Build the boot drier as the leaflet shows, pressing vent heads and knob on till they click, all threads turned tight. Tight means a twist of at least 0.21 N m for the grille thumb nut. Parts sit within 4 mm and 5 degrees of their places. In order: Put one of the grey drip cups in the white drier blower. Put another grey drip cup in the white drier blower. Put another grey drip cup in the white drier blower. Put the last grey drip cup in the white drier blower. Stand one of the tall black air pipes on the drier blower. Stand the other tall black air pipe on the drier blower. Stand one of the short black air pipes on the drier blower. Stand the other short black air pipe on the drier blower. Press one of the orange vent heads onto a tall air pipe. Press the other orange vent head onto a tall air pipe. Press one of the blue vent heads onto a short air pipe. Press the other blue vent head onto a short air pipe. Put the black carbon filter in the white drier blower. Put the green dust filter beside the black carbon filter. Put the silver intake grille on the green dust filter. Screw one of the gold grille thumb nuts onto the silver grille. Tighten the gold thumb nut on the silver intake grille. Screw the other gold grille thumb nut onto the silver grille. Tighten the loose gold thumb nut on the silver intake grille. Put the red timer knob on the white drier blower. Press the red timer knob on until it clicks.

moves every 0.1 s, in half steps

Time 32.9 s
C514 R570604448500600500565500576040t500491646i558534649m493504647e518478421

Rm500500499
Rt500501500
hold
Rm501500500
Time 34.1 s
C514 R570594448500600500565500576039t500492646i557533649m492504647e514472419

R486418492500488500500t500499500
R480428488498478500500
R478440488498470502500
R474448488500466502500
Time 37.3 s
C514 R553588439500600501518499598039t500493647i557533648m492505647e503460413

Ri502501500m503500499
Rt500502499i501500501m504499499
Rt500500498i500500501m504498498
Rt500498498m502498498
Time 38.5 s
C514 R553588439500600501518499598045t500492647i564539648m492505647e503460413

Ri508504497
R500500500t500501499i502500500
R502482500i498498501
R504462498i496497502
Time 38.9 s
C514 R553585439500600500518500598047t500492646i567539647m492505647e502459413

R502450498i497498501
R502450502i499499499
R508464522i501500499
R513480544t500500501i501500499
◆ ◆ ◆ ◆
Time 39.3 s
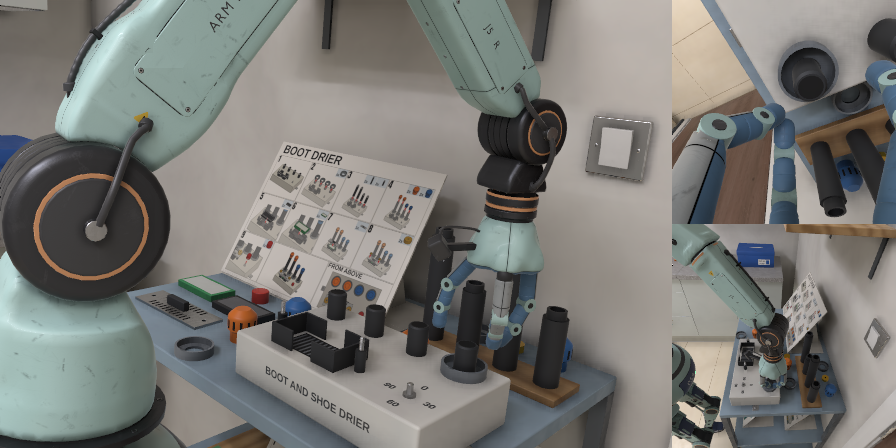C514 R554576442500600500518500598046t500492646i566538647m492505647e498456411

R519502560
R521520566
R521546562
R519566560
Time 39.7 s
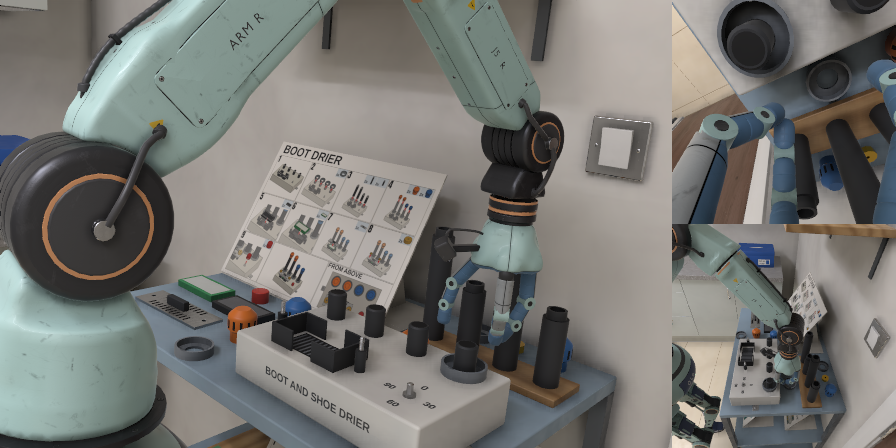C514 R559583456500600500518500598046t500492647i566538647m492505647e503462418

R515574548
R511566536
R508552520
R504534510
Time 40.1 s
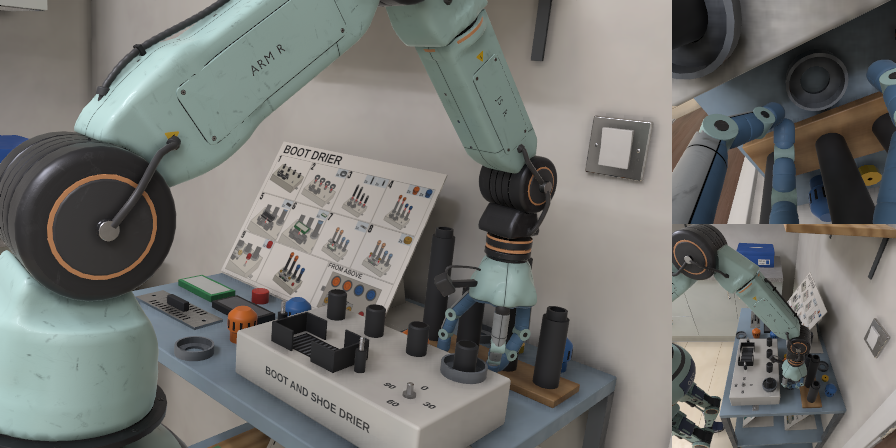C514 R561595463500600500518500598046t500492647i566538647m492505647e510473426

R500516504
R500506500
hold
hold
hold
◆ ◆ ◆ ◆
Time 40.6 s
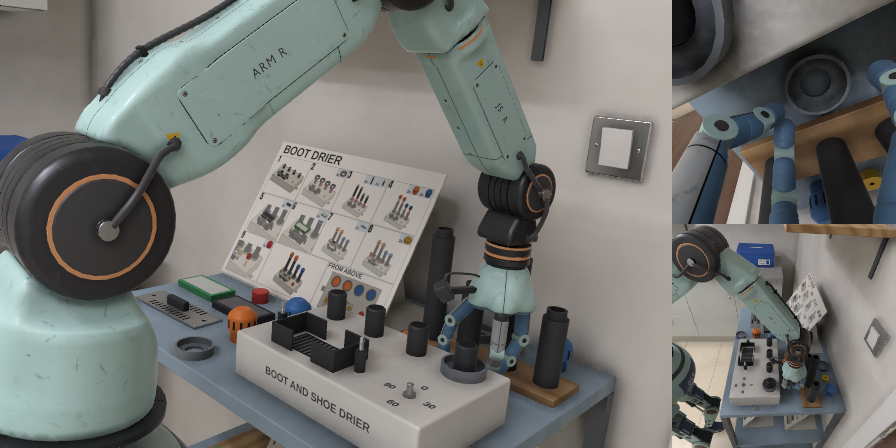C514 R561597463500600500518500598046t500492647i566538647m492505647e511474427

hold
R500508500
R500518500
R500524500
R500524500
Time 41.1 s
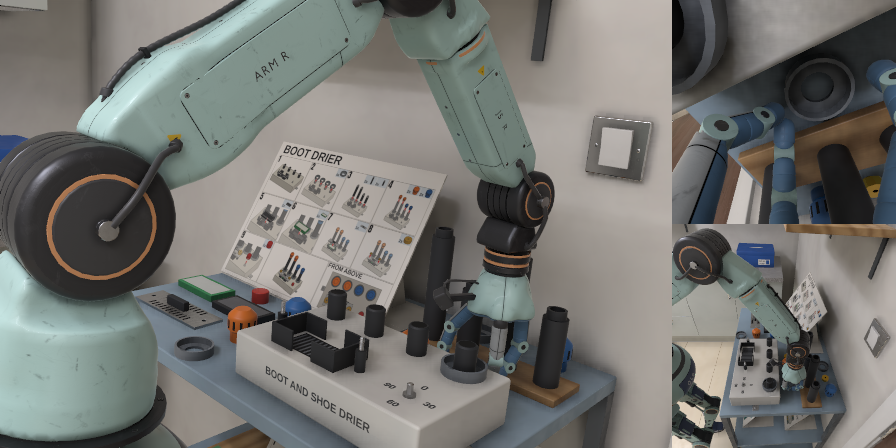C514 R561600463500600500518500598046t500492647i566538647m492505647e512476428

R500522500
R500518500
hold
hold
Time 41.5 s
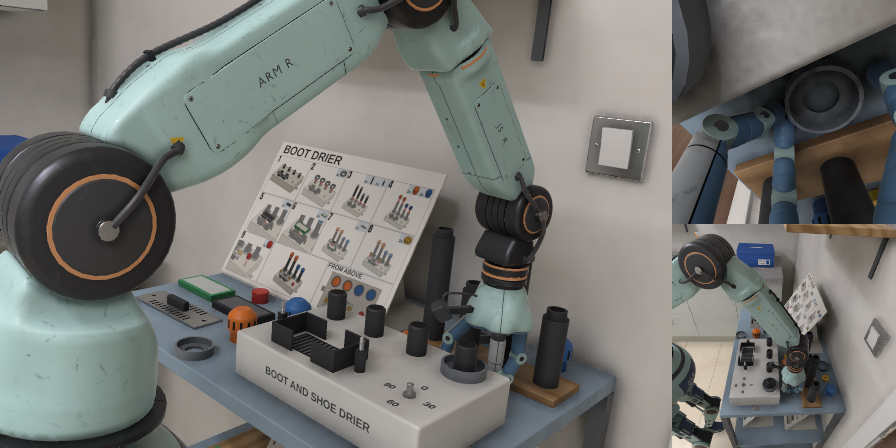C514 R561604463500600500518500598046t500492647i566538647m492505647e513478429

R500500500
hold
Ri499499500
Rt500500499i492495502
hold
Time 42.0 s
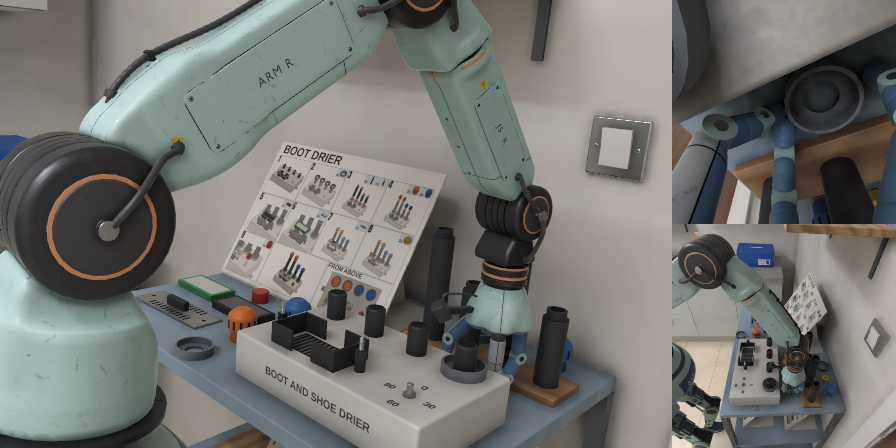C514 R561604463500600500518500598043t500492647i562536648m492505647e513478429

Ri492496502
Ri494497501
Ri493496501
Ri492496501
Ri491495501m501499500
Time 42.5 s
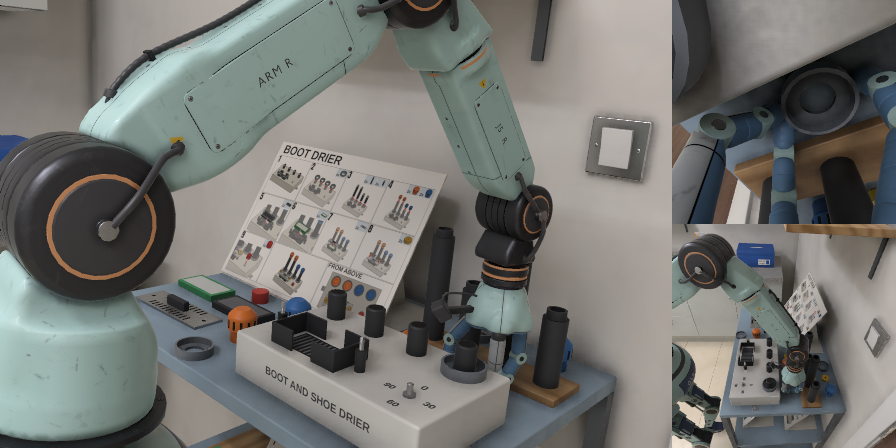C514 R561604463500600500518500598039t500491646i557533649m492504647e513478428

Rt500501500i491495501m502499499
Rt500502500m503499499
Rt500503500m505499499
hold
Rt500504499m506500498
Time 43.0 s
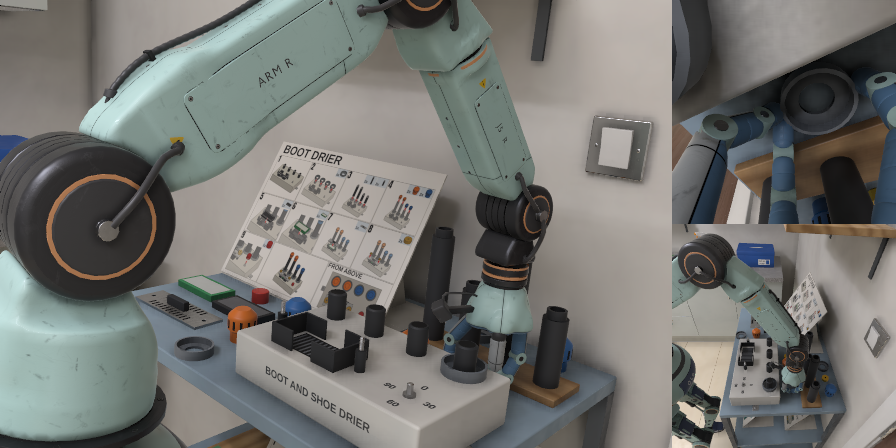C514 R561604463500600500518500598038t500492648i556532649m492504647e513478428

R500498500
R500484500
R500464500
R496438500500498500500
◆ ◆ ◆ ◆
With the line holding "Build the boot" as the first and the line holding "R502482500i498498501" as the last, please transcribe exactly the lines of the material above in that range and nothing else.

Build the boot drier as the leaflet shows, pressing vent heads and knob on till they click, all threads turned tight. Tight means a twist of at least 0.21 N m for the grille thumb nut. Parts sit within 4 mm and 5 degrees of their places. In order: Put one of the grey drip cups in the white drier blower. Put another grey drip cup in the white drier blower. Put another grey drip cup in the white drier blower. Put the last grey drip cup in the white drier blower. Stand one of the tall black air pipes on the drier blower. Stand the other tall black air pipe on the drier blower. Stand one of the short black air pipes on the drier blower. Stand the other short black air pipe on the drier blower. Press one of the orange vent heads onto a tall air pipe. Press the other orange vent head onto a tall air pipe. Press one of the blue vent heads onto a short air pipe. Press the other blue vent head onto a short air pipe. Put the black carbon filter in the white drier blower. Put the green dust filter beside the black carbon filter. Put the silver intake grille on the green dust filter. Screw one of the gold grille thumb nuts onto the silver grille. Tighten the gold thumb nut on the silver intake grille. Screw the other gold grille thumb nut onto the silver grille. Tighten the loose gold thumb nut on the silver intake grille. Put the red timer knob on the white drier blower. Press the red timer knob on until it clicks.

moves every 0.1 s, in half steps

Time 32.9 s
C514 R570604448500600500565500576040t500491646i558534649m493504647e518478421

Rm500500499
Rt500501500
hold
Rm501500500
Time 34.1 s
C514 R570594448500600500565500576039t500492646i557533649m492504647e514472419

R486418492500488500500t500499500
R480428488498478500500
R478440488498470502500
R474448488500466502500
Time 37.3 s
C514 R553588439500600501518499598039t500493647i557533648m492505647e503460413

Ri502501500m503500499
Rt500502499i501500501m504499499
Rt500500498i500500501m504498498
Rt500498498m502498498
Time 38.5 s
C514 R553588439500600501518499598045t500492647i564539648m492505647e503460413

Ri508504497
R500500500t500501499i502500500
R502482500i498498501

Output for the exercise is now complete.